We passed the parents argument when we created v2 of the Dataset, this inherits all the parent's version content. This will not only help us in tracing back dataset changes with full genealogy, but will also make our storage more efficient, as it will only store the files that were changed \ added from the parent versions. When we will later need access to the Dataset it will automatically merge the files from all parent versions in a fully automatic and transparent process, as if they were always part of the requested Dataset.

Training#

We can now train our model with the latest Dataset we have in the system. We will do that by getting the instance of the Dataset based on the latest tag (if by any chance we have two Datasets with the same tag we will get the newest). Once we have the dataset we can request a local copy of the data. All local copy requests are cached, which means that if we are accessing the same dataset multiple times we will not have any unnecessary downloads.

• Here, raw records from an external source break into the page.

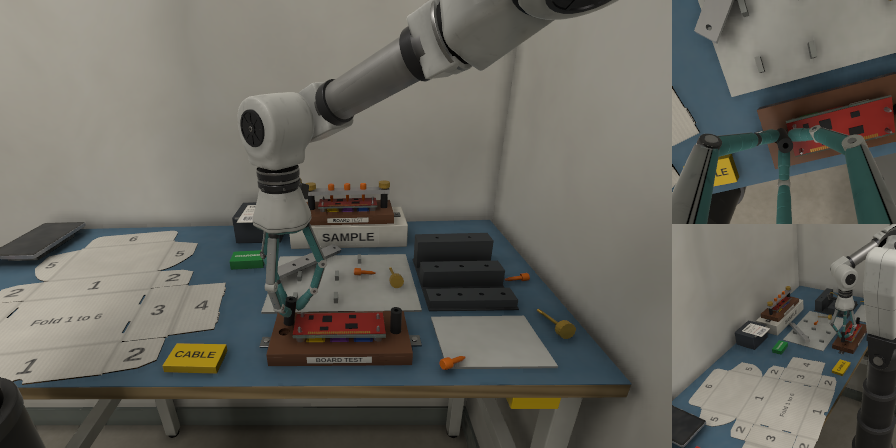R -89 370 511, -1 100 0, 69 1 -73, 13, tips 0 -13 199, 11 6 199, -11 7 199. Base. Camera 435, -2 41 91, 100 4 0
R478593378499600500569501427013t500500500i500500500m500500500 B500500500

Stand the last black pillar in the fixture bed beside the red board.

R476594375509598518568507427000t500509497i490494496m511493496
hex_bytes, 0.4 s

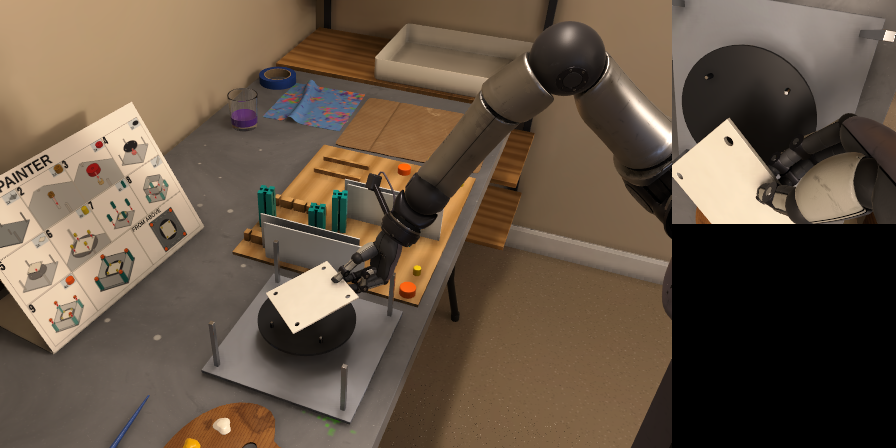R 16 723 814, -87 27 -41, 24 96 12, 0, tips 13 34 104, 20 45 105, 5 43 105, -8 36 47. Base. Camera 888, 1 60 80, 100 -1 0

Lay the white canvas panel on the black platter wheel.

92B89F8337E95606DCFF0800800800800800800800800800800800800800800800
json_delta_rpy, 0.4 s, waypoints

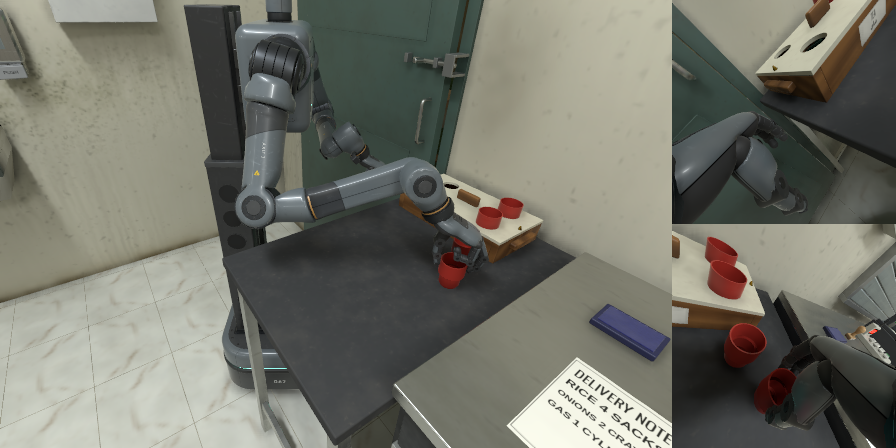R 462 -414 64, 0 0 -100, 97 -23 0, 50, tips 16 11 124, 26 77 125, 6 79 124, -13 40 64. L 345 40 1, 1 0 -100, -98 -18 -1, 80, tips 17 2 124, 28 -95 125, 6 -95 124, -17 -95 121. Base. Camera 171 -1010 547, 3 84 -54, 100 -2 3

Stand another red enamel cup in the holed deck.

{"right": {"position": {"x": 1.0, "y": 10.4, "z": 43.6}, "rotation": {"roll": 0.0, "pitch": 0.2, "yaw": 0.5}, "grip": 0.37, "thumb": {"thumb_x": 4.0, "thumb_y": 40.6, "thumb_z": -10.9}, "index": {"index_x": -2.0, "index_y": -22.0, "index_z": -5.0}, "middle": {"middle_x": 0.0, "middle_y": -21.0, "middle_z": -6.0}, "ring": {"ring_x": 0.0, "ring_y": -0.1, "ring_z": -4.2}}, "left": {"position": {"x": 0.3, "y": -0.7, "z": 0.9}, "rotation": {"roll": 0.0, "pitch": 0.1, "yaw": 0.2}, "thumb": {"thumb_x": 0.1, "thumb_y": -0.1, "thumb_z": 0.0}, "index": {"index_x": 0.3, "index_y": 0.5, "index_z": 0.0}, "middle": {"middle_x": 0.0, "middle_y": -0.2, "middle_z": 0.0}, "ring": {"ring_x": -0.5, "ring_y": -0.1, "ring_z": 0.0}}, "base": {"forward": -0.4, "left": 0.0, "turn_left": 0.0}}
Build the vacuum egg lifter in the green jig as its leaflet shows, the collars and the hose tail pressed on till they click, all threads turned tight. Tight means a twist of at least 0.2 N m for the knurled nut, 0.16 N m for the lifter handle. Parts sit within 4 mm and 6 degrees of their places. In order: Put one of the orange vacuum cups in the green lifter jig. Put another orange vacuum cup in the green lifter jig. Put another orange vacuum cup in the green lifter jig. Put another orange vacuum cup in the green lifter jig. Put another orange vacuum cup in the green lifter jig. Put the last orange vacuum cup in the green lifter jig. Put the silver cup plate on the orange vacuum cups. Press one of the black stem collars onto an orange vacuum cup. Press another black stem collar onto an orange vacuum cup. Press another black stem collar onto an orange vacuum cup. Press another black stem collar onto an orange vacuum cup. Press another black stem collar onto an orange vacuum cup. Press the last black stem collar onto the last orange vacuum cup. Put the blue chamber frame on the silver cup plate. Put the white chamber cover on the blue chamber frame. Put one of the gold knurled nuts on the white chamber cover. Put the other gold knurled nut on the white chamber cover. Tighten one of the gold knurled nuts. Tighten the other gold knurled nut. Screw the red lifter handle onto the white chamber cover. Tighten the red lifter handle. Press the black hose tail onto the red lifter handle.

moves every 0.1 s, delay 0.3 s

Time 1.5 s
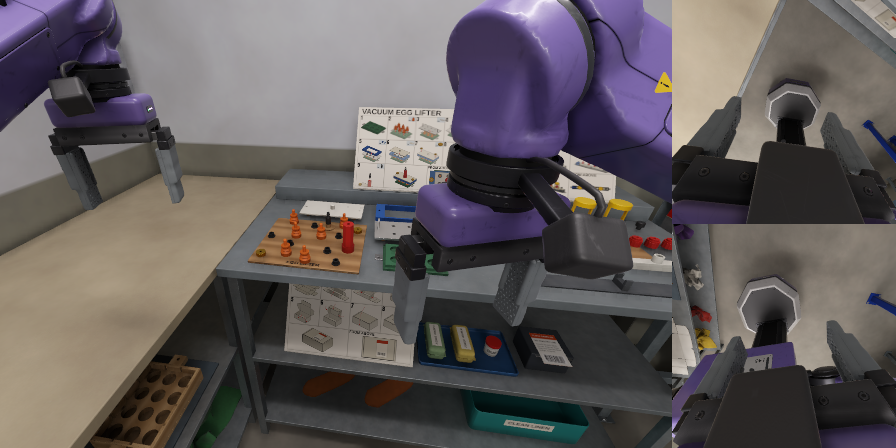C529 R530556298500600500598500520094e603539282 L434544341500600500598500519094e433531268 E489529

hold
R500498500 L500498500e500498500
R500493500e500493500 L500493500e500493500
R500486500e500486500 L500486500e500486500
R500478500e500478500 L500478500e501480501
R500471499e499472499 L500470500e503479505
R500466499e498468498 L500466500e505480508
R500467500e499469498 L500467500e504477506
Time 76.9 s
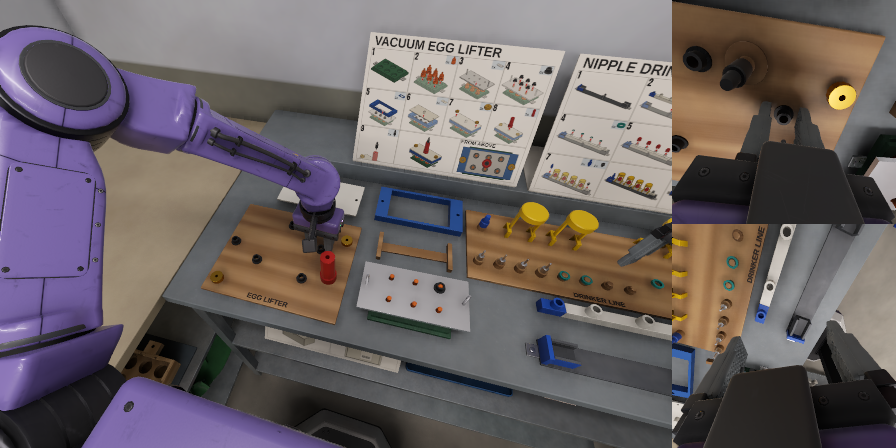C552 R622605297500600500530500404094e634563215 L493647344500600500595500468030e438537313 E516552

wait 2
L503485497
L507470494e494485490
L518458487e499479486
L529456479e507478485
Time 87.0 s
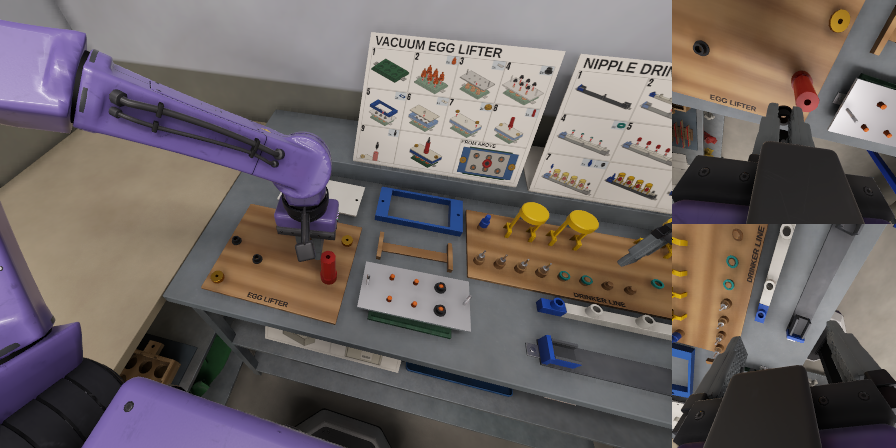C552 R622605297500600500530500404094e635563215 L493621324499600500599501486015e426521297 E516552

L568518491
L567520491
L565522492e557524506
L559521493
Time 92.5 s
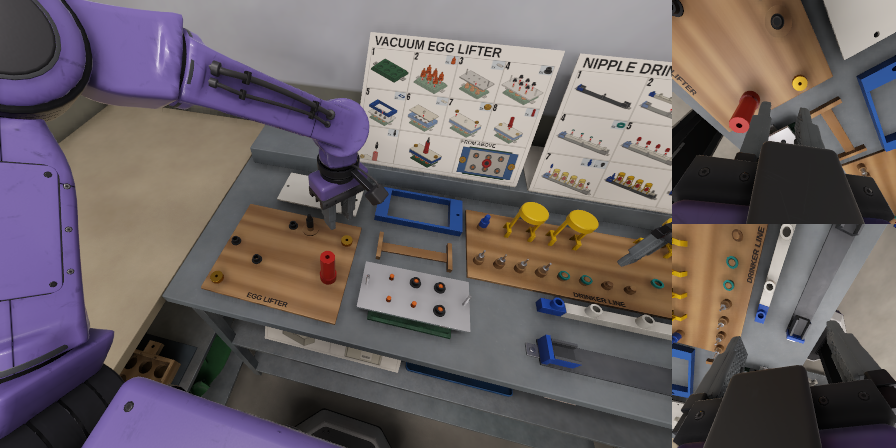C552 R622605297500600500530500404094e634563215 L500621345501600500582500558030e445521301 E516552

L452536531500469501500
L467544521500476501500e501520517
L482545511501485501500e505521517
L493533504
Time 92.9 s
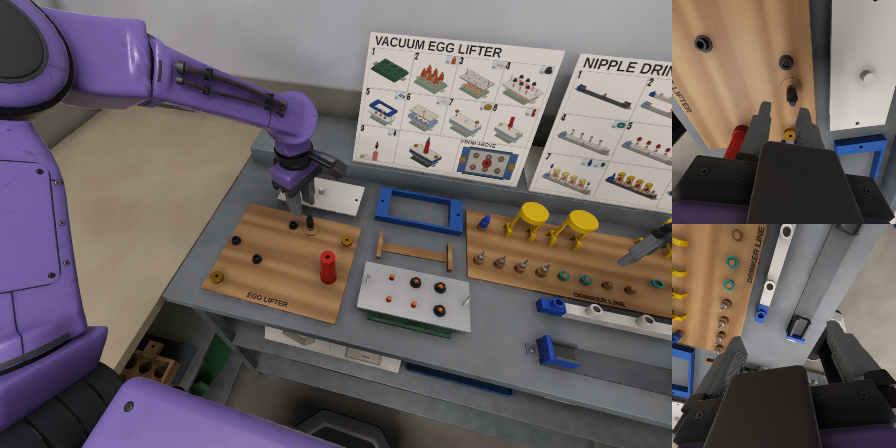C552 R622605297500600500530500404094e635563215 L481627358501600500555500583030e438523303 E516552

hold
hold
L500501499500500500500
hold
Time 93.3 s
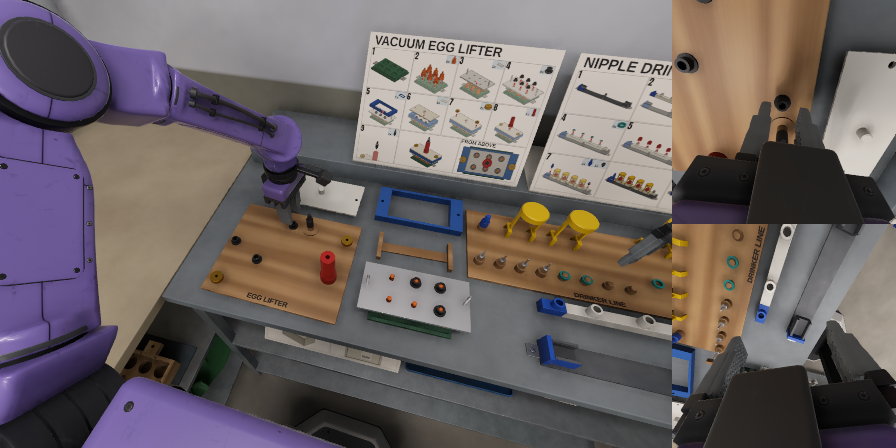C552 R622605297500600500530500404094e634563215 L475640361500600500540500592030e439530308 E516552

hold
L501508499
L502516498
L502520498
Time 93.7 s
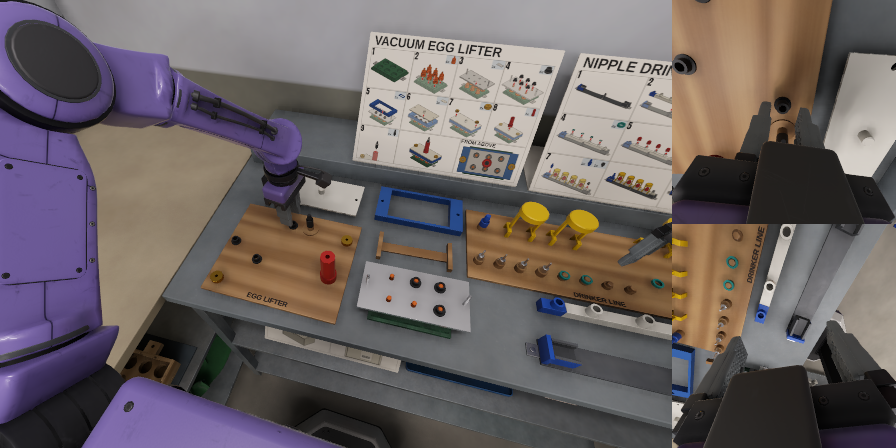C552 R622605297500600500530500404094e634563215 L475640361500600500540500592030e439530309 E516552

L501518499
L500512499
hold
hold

# create a task for the model training
task = Task.init(project_name='data', task_name='ingest', task_type='training')
# get the latest dataset with the tag `latest`
dataset = Dataset.get(dataset_tags='latest')
# get a cached copy of the Dataset files
dataset_folder = dataset.get_local_copy()
# train our model here

Building the Pipeline#

Now that we have the data creation step, and the data training step, let's create a pipeline that when executed, will first run the first and then run the second. It is important to remember that pipelines are Tasks by themselves and can also be automated by other pipelines (i.e. pipelines of pipelines).

pipe = PipelineController(
always_create_task=True,
pipeline_project='data', pipeline_name='pipeline demo',
)
pipe.add_step(
name='step 1 data',
base_task_id='cbc84a74288e459c874b54998d650214', # Put the task ID here
)
pipe.add_step(
name='step 2 train',
parents=['step 1 data', ],
base_task_id='cbc84a74288e459c874b54998d650214', # Put the task ID here
)

We could also pass the parameters from one step to the other (for example Task.id). See more in the full pipeline documentation here.